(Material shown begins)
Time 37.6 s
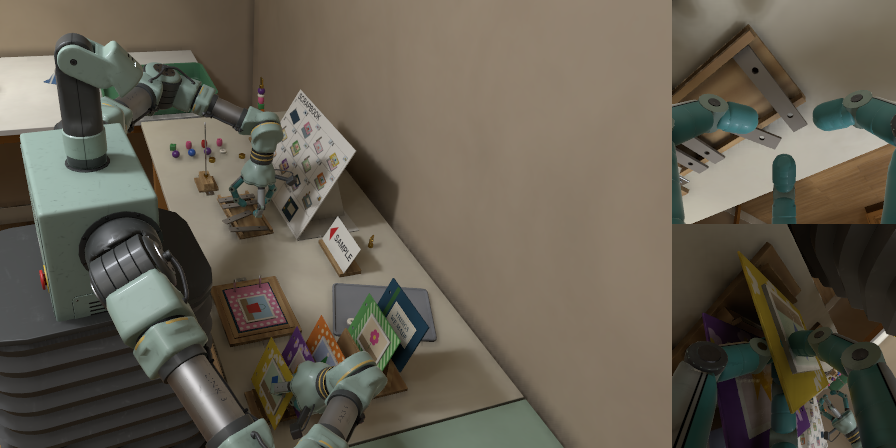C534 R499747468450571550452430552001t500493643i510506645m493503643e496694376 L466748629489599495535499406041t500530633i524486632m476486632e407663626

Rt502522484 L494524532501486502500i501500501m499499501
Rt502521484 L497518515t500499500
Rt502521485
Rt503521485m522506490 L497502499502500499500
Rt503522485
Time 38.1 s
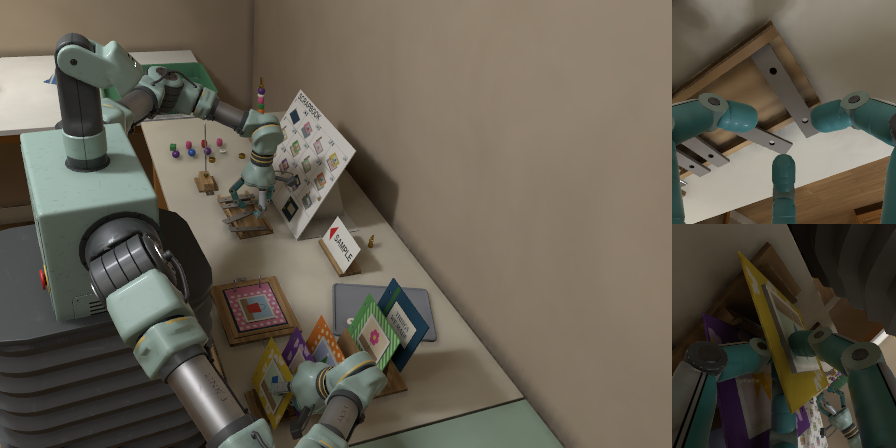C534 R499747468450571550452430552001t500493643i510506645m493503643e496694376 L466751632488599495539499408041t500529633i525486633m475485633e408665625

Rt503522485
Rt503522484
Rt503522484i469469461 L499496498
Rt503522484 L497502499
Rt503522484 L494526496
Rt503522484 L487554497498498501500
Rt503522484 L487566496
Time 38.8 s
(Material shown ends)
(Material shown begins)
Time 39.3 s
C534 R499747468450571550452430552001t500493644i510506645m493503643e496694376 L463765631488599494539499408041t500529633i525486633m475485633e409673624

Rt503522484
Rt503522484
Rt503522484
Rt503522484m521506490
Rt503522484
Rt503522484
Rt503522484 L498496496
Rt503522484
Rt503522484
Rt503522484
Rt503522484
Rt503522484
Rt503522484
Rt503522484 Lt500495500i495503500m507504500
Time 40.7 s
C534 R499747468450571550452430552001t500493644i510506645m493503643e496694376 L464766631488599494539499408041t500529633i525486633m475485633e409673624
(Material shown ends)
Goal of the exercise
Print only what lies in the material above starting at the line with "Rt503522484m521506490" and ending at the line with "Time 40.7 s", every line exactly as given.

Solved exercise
Rt503522484m521506490
Rt503522484
Rt503522484
Rt503522484 L498496496
Rt503522484
Rt503522484
Rt503522484
Rt503522484
Rt503522484
Rt503522484
Rt503522484 Lt500495500i495503500m507504500
Time 40.7 s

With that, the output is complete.